The Telegraph got downright insulting.
The man thought to have inspired Jane Austen’s dashing literary hero Mr Darcy was a pale, skinny student with wispy grey hair and girlish looks.
GREY hair? Could it not be hair powder?
And we thought Lefroy as Darcy was bad…look what Portfolio.com has perpetrated:
The price is a reflection of how strong the market continues to be for Jane Austen. Her novels have always been popular, but lately Austen seems to have been rediscovered by audiences as something of an original “chick lit” novelist — a Plum Sykes or Candace Bushnell of the turn of the 19th century. Sense and Sensibility or Emma have all the allure of Sex and the City, minus the incessant label-mongering not to mention the baring of the flesh.
And one Austen hero - Mr. Darcy - has emerged as “Mr. Big” of the genre, with the commercial appeal to match.
We really shall retire to Bedlam, or open our jugular with a dull spork.
Seriously, the sellers of this portrait have cleverly crafted their marketing campaign by tying it to an enormously popular fictional character, and have been wildly successful, judging by the press coverage. In the minds of newspaper readers, and worse, editors all over the world, Darcy = Tom Lefroy, which means now the meme will be dragged out and aired on every possible occasion. We hope they enjoy the profit from their sale. The damage they have done to Jane Austen’s public reputation from this is enormous.













June 11th, 2008 at 9:31 am
Just wait for the article that starts: It is a truth universally acknowledged, that a single man NOT in possession of a good fortune, was the inspiration for Jane Austen’s Mr. Darcy—then you’re going to have to pass around your dull spork, Mags.
Wasn’t it the recent Jane Austen survey that posed a question of whether the latest Janeamania was good or bad for the literary reputation of Austen? I can’t remember how the question was worded, but I do remember answering in the negative.
June 11th, 2008 at 11:42 am
Ever since yesterday we have been flooded with this ignorant journalism. Not only the Beeb should have known better, but The Times too is reproducing the same kind of “news”:
http://entertainment.timesonline.co.uk/tol/arts_and_entertainment/books/article4106601.ece
If the English speaking world is buzzing with the news, much regretfully the item is being translated and taken by other non-English speaking news agencies and newspapers for non-English speaking countries where knowledge on JA is even poorer.
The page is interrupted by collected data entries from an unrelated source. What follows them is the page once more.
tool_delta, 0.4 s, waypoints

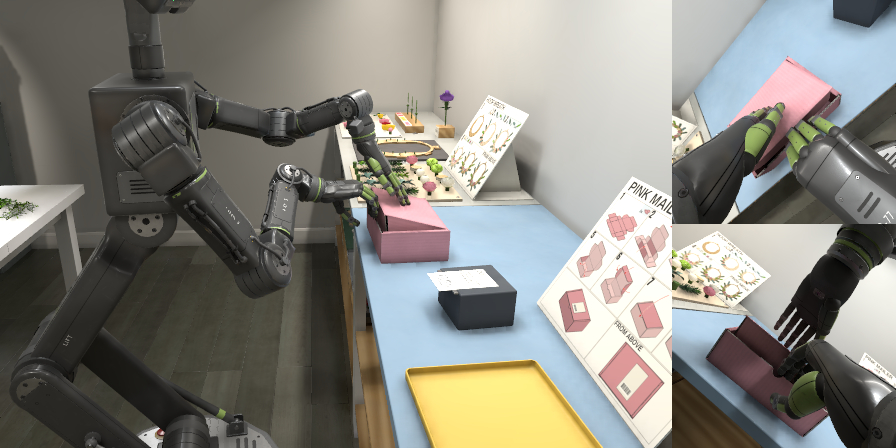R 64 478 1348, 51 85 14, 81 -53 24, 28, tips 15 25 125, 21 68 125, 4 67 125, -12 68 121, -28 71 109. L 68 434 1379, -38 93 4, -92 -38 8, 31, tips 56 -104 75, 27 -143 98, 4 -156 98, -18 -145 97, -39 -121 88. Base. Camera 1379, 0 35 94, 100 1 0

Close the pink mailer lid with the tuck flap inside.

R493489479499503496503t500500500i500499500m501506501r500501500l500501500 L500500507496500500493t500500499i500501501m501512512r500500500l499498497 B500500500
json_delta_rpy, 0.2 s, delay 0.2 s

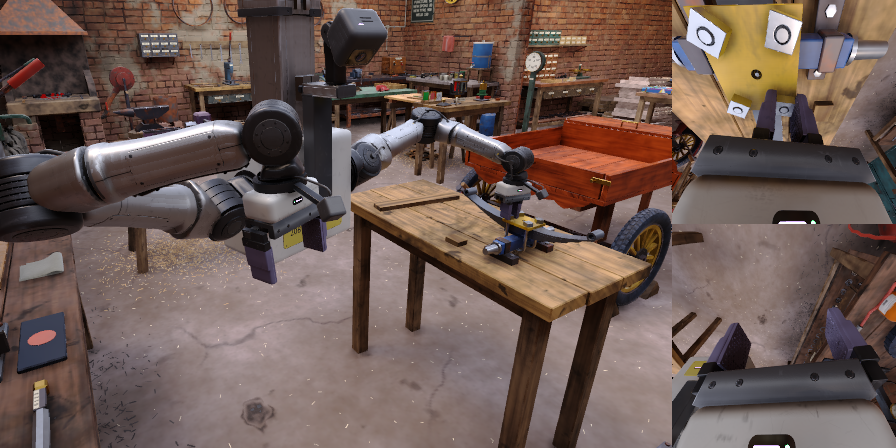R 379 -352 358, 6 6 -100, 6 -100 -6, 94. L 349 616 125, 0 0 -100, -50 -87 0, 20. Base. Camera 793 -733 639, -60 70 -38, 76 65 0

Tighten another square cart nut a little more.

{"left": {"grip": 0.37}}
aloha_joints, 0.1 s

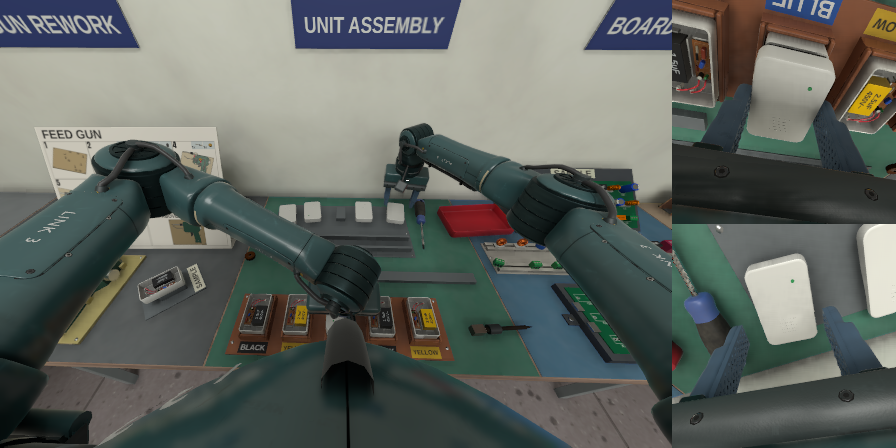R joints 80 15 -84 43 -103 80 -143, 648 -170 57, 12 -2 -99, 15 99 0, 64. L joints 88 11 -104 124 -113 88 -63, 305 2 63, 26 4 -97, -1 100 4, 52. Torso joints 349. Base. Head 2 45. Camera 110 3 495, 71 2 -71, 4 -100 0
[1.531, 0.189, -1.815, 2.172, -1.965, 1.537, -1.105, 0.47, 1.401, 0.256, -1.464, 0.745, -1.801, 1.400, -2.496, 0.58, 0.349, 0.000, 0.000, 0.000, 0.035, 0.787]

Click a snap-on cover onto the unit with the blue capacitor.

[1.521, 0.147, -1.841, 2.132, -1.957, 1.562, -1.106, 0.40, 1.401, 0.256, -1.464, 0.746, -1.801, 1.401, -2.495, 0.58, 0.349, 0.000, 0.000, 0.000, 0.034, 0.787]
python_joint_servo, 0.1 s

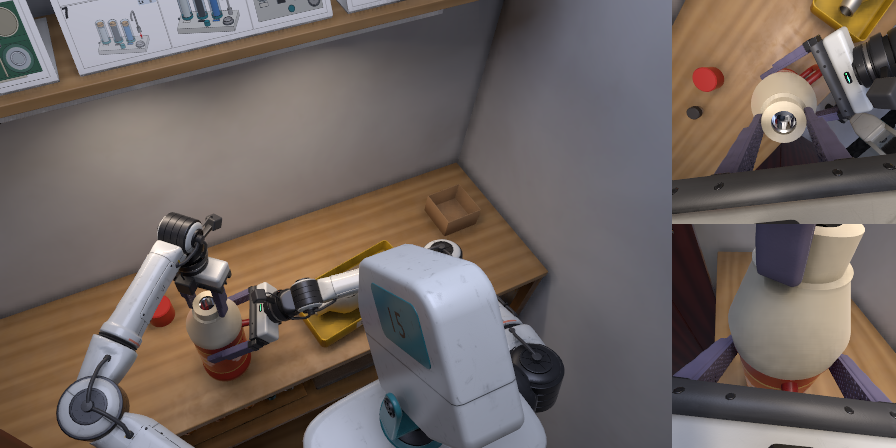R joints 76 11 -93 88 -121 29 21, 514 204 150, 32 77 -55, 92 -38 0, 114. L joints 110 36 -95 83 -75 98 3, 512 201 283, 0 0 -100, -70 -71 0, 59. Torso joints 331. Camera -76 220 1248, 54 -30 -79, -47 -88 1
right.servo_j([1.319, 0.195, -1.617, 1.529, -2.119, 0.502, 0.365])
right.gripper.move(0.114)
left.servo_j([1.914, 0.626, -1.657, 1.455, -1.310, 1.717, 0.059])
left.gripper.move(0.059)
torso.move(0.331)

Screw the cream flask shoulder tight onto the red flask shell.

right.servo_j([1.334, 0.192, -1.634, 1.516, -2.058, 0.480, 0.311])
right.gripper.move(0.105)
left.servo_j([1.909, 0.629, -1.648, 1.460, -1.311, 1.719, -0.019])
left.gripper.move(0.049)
I have received Google Alerts with articles in Spanish reproducing the same, one even used the words “lover” and I am getting sick of it.
At this moment, if Jon Spence would within my distance, I would not respond for the consequences. Look what his stupid assumption could do!!!! Agrrrr!!!!
June 11th, 2008 at 11:43 am
Ever since yesterday we have been flooded with this ignorant journalism. Not only the Beeb should have known better, but The Times too is reproducing the same kind of “news”:
http://entertainment.timesonline.co.uk/tol/arts_and_entertainment/books/article4106601.ece
If the English speaking world is buzzing with the news, much regretfully the item is being translated and taken by other non-English speaking news agencies and newspapers for non-English speaking countries where knowledge on JA is even poorer. I have received Google Alerts with articles in Spanish reproducing the same, one even used the words “lover” and I am getting sick of it.
At this moment, if Jon Spence would be within my distance, I would not respond for the consequences. Look what his stupid assumption could do!!!! Agrrrr!!!!
June 11th, 2008 at 11:44 am
Oops, sorry for the double posts.
June 11th, 2008 at 4:52 pm
As someone who is a journalist (games luv, not this sort of garbage)I am flabbergasted, but not surprised at the lack of work done by the majority of the journalists who have reported on this nonsense. Any child who is currently enrolled in school could discern gray hair from a powdered wig, and since when does being considered a thin, young man beget wimp? Sensationalism at it’s finest.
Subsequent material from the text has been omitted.